The Cathedral of Praise (COP) is a Full Gospel, Christ-centered megachurch based in Manila, Philippines. COP is headed by Pastors David and Beverley Sumrall.

Founded in 1954, formerly Manila Bethel Temple, The Cathedral of Praise is a Christian church founded in 1954 by Ptr. Lester Sumrall. COP operates a Main Campus along Taft Avenue, Manila, an East Campus in Pioneer Centre, Pasig, a South Campus at Versailles, Las Piñas and a North Campus along Commonwealth Ave., Quezon City.

== History ==
The Cathedral of Praise, formerly Manila Bethel Temple, was founded in 1954 by Dr. Lester Sumrall. Under the leadership of Dr. David Sumrall and his wife Bev, who moved to Manila in 1989, the Church had grown to a membership of 15,000, with a large staff including 90 full-time, paid, evangelists engaged in attracting others in the predominantly Roman Catholic Philippines to evangelical Christianity.

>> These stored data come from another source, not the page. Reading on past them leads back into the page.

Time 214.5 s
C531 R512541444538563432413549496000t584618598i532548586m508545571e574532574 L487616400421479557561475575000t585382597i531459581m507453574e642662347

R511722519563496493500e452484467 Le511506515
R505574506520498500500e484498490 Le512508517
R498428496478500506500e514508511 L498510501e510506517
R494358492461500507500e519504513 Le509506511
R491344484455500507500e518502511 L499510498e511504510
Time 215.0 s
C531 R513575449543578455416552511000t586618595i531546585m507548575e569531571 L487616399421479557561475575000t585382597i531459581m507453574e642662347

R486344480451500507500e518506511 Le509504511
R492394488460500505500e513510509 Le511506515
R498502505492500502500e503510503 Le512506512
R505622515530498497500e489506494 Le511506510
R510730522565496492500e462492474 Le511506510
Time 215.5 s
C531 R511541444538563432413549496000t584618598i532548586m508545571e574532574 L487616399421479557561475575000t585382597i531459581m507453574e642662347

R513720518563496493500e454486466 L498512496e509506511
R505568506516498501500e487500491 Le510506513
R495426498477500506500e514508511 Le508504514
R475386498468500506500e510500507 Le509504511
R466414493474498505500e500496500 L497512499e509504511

Cathedral of Praise is currently expanding. In their website, they mentioned their plan to plant 200 churches in 20 years.

 After nearly three decades of building and finishing the construction costs of the 8,000-seat auditorium, the COP complex and congregational facilities continue to expand not only in the main campus but also in key areas of the metro. Aside from the Manila Campus, the COP East Campus over at the Pioneer Centre in Mandaluyong, South Campus located at the Versailles Place in Las Piñas, and the newly built North Campus in Commonwealth, Quezon City, serve members residing in those areas. In the works are the plans to build for the South Campus its own facilities and over-all maintenance and specific upgrades of portions of the Main Campus are also underway.
Cathedral of Praise have aired in different TV Networks. Cathedral of Praise with David Sumrall started its airing at ABS-CBN Channel 2 from the year 1986 to 1992. Then it was later moved to the reopened ABC Channel 5 from 1992 to 1995 GMA Channel 7 year 1995 and ended its airing in the year 2002. Followed by its airing at RPN Channel 9 from the same year until 2005 and on DZRH TV from 2022 to present.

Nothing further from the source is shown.